Project: Research project

Project Details

Description

Proposal #0204637

PI: Leonid Berlyand

Institution: Penn State University

Title: Modeling of Multiscale Inhomogeneous Materials with Periodic and Random Microstructure

ABSRACT

The scientific core of this proposal is centered around four areas. Homogenization is the common theme of all four areas, and it is expected that the proposed work will result in the development of new homogenization techniques and tools. The first area concerns the discrete network approximation for highly packed high-contrast composites. The main objective is to characterize the dependence of the effective transport properties of composites on the shapes and random locations of the filling particles in a rigorous mathematical framework with a controlled error estimate. Our objective in the second area is to obtain analytical formulas for the effective properties of composites. Such formulas reveal the explicit dependence of the effective properties on geometrical and physical parameters and provide a valuable physical insight, which can be used to test numerical algorithms developed for generic situations. The important practical issue of polydispersity will be addressed from different perspectives in the first as well as the second area, and the results will be compared.
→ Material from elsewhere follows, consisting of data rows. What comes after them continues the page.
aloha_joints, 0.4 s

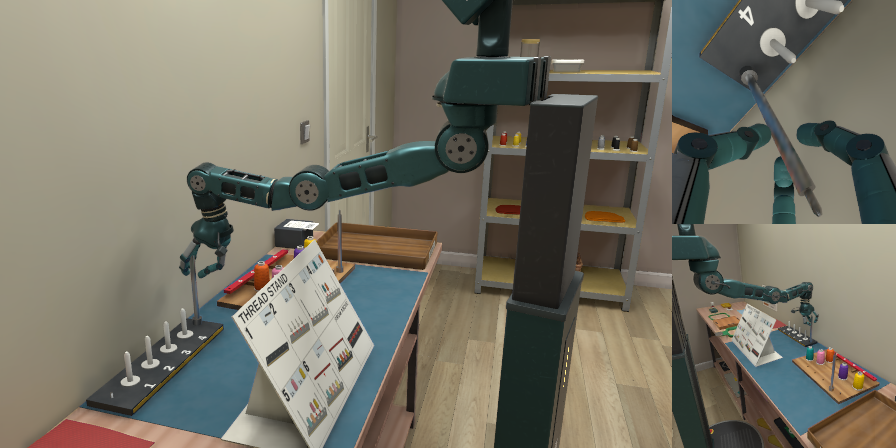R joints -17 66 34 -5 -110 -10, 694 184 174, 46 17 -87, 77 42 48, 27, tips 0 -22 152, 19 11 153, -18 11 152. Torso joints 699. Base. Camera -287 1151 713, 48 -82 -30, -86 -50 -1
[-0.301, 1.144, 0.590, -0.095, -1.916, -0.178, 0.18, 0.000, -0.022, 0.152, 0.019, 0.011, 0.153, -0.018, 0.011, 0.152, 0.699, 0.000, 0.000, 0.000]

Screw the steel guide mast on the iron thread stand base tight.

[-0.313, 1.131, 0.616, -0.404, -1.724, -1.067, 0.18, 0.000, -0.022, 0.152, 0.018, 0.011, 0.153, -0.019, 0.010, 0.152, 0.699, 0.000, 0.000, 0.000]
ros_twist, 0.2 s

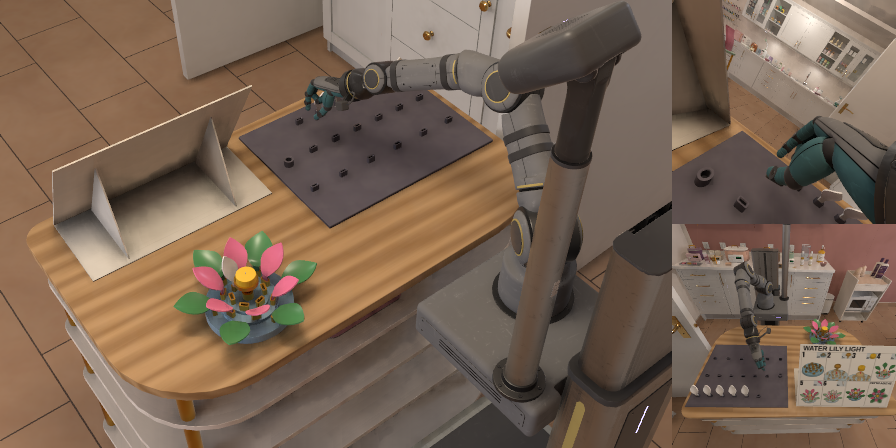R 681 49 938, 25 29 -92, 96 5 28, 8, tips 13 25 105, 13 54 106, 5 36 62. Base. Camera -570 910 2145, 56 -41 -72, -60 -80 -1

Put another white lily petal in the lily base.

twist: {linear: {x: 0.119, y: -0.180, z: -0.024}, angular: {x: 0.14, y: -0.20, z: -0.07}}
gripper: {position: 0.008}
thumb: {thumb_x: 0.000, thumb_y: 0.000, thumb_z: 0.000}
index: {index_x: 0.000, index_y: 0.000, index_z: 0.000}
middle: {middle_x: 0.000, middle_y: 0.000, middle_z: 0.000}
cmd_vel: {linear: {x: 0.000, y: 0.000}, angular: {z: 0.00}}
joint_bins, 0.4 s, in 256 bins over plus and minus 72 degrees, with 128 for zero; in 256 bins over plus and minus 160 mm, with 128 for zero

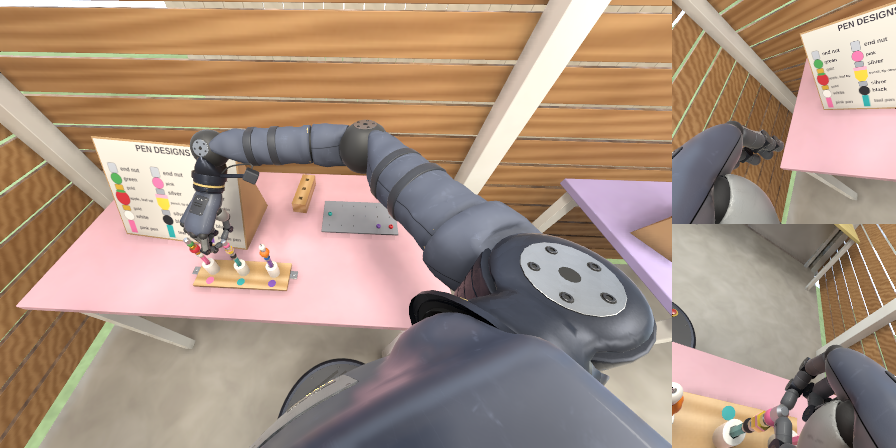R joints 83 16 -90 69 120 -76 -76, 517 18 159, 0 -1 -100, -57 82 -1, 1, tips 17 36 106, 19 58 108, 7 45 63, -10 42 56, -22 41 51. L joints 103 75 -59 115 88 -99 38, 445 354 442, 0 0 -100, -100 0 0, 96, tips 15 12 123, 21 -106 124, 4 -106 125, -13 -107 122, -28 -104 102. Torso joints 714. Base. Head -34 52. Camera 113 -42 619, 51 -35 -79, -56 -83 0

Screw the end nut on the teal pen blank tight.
The third area concerns the rheology of complex fluids such as polymeric composites, suspensions and micellar fluids. The main features here are: (i) the interaction between micellar tubes or balls, which leads to a drastic change in the effective constitutive equations as compared with the constitutive law of the phases, (ii) the laminarization of the flow and drag reduction in viscoelastic flows (reduction in pressure). The fourth area is the exploration of novel features of homogenization for some nonlinear problems with nonstandard boundary conditions arising in modeling of superconductors and liquid crystals. The main objective is to characterize the dependence of the homogenization limit on the domain size and to explore the ramification of this size effect in physical problems.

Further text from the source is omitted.